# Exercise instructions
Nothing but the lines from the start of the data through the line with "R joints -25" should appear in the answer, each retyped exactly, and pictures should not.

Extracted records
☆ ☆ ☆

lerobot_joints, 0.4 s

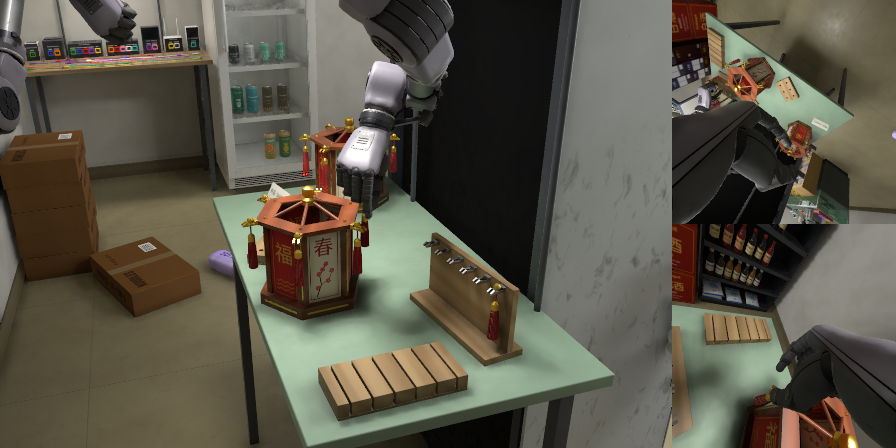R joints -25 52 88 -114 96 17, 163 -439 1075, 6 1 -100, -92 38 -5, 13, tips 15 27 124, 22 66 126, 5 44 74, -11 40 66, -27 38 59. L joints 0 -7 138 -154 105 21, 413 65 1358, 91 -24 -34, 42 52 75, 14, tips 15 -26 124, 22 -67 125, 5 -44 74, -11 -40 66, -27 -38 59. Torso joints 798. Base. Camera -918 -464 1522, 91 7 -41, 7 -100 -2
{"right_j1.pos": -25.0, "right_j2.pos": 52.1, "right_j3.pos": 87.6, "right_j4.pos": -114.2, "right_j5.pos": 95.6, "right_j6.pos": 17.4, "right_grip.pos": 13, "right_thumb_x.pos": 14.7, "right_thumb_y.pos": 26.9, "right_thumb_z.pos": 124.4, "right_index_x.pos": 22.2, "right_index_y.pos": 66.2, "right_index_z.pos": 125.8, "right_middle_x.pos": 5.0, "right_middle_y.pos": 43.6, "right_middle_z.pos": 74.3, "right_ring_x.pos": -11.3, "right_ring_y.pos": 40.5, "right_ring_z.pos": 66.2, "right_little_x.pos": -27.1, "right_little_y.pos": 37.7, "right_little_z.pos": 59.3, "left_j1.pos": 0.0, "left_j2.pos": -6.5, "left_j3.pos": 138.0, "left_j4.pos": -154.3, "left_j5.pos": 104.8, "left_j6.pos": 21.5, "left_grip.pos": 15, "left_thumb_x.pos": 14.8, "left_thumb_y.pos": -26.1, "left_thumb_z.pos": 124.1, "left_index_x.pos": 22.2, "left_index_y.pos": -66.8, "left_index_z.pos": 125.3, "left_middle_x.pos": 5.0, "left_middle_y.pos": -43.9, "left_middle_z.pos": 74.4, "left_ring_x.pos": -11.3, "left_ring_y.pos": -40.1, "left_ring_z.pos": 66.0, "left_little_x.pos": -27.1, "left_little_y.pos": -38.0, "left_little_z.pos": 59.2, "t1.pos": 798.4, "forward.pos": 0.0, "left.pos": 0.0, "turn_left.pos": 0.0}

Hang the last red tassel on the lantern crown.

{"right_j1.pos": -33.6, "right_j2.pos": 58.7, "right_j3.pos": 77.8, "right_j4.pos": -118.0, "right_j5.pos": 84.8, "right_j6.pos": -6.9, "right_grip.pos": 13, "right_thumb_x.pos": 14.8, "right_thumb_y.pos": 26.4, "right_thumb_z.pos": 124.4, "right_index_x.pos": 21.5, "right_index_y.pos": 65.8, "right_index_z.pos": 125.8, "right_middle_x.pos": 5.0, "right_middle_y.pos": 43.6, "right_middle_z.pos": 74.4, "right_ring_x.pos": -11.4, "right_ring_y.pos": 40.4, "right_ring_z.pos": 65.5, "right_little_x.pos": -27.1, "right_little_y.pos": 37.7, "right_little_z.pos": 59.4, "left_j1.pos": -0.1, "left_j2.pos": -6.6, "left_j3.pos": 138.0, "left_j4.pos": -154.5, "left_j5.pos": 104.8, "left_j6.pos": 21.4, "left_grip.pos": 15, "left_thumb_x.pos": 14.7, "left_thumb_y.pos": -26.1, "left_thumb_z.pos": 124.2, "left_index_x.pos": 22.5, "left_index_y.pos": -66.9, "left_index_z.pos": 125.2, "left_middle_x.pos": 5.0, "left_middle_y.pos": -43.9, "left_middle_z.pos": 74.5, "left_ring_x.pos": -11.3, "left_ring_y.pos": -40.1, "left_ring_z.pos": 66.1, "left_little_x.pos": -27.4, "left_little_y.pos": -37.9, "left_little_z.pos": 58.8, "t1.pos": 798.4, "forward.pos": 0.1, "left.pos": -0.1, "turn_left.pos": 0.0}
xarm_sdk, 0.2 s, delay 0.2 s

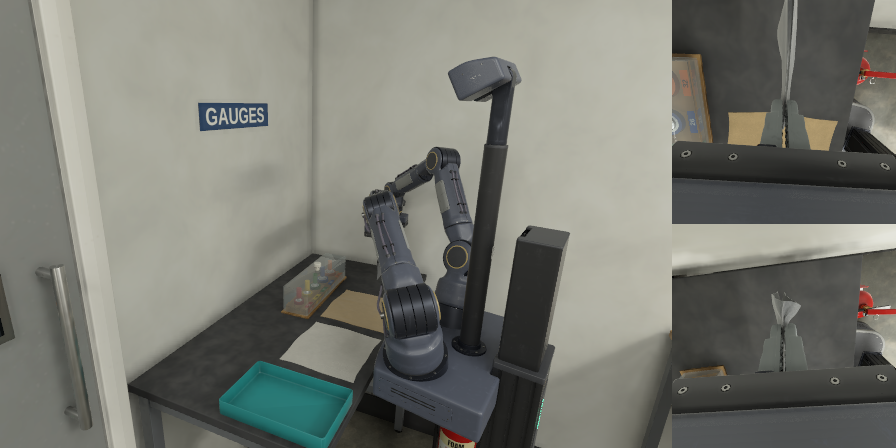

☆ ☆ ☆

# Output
lerobot_joints, 0.4 s

R joints -25 52 88 -114 96 17, 163 -439 1075, 6 1 -100, -92 38 -5, 13, tips 15 27 124, 22 66 126, 5 44 74, -11 40 66, -27 38 59. L joints 0 -7 138 -154 105 21, 413 65 1358, 91 -24 -34, 42 52 75, 14, tips 15 -26 124, 22 -67 125, 5 -44 74, -11 -40 66, -27 -38 59. Torso joints 798. Base. Camera -918 -464 1522, 91 7 -41, 7 -100 -2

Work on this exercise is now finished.